Il Sole 16.4.16
Il fragore dei populismi
di Adriana Cerretelli
Il
presidente della Repubblica l’aveva detto solennemente davanti
all'emiciclo di Strasburgo il 25 novembre scorso: «Di fronte alle
fortissime pressioni migratorie e alle minacce del terrorismo, ci si
interroga se chiudere le frontiere, ponendo in discussione alcuni valori
europei, a partire dalla libera circolazione delle persone».
«Io
credo – aveva continuato - che dobbiamo affrontare queste sfide alla
luce dei valori per i quali dichiariamo di combattere, valori senza
tempo come democrazia, tolleranza e accoglienza, unità, solidarietà e
coesione, che sono stati e devono restare le fondamenta e il cemento
armato della costruzione europea».
Sono passati cinque mesi da
quell’intervento sommesso nei toni ma appassionato nei contenuti di
Sergio Matterella e del suo europeismo lucido e convinto. Nel frattempo
però, invece di retrocedere, le divisioni intra-europee sono aumentate, i
muri dentro e fuori dall’Unione si sono moltiplicati, nazionalismi ed
egoismi sembrano ogni giorni di più farla da padrone in un’Europa
apparentemente incapace di ritrovare il filo di Arianna nel labirinto
della propria miopia esistenziale.
Ultimo episodio di una serie
esecrabile, il muro del Brennero, l’ansia dell’Austria di erigere una
barriera al confine con l’Italia, dopo aver sigillato la rotta dei
Balcani per impedire ai disperati in fuga dalla guerra civile siriana di
chiedere e trovare asilo in Europa.
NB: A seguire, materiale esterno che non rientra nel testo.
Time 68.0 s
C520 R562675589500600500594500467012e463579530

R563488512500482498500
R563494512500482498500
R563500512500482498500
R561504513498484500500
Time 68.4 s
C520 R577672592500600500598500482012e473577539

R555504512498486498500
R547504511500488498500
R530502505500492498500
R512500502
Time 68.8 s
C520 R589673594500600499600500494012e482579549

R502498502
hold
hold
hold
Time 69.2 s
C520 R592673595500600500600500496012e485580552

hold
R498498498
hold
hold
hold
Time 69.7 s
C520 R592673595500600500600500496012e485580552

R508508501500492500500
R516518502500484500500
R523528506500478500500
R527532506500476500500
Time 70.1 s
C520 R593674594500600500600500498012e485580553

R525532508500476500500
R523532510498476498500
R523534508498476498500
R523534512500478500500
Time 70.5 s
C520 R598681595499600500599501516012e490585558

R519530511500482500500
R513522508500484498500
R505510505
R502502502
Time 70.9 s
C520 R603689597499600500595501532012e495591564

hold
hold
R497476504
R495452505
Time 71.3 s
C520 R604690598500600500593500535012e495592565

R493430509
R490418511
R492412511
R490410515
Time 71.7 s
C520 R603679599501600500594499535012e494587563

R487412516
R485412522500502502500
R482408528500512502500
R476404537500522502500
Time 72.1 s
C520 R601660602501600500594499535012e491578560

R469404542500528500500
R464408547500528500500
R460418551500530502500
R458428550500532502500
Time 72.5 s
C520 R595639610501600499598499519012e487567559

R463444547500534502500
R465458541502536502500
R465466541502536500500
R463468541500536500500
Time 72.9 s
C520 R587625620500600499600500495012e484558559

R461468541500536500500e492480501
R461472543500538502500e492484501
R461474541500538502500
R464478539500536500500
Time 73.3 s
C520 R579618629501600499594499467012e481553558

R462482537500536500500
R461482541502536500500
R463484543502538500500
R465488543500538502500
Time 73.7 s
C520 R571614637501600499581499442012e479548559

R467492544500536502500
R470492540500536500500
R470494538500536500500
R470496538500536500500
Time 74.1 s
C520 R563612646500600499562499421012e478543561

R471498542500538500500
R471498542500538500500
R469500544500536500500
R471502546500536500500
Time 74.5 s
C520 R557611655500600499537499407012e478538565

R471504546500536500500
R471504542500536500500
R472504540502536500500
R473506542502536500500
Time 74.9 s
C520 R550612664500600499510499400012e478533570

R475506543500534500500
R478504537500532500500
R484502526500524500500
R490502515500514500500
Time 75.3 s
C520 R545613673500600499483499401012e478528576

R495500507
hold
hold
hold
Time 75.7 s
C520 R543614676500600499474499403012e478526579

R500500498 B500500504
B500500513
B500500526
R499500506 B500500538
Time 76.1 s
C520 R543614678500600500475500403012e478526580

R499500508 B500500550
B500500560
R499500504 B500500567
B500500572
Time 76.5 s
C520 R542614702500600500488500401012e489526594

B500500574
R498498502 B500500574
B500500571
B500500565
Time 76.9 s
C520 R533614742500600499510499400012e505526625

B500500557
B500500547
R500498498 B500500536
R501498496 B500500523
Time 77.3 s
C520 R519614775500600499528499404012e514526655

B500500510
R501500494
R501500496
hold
Meglio, nel Nord Europa.
Le
tensioni diplomatiche tra Roma e Vienna in questi giorni sono forti in
attesa, si spera, che la Commissione Ue risolva il contenzioso
limitandosi semplicemente a pretendere e ottenere che l’Austria applichi
le regole di Schengen. Le quali prevedono il ripristino temporaneo dei
controlli alle frontiere solo di fronte a emergenze reali, non
semplicemente paventate. In breve, i muri preventivi non sono
contemplati dal codice di comportamento comunitario.
Nel pieno
dell’ennesima brutta crisi intra-europea, che coinvolge in prima persona
il nostro paese, Sergio Matterella ieri ha rotto il silenzio lanciando
un nuovo richiamo alla ragione europea, che è quella dell’interesse
generale nel quale far confluire le vari ragioni nazionali, oggi in
piena anarchia.
«Le risposte che alcuni paesi cercano di dare su
base individuale sono spesso inadeguate e miopi. Le soluzioni durature
possono nascere solo da un esame obiettivo delle cause alla base del
fenomeno e devono trovare un solido ancoraggio nei principi e nel valori
europei».
Ancora una volta, dunque, il presidente della
Repubblica ribadisce che, qualunque sia la crisi e la sua gravità,
l’Europa non è il problema ma la sola soluzione possibile. E tale deve
essere per tutti i suoi paesi membri. Peccato che per ora tutti gli
appelli alla logica e al buon senso, tutti i richiami degli europeisti
di buona volontà sembrino destinati a perdersi nel fragore dei populismi
e degli estremismi di ogni segno e colore.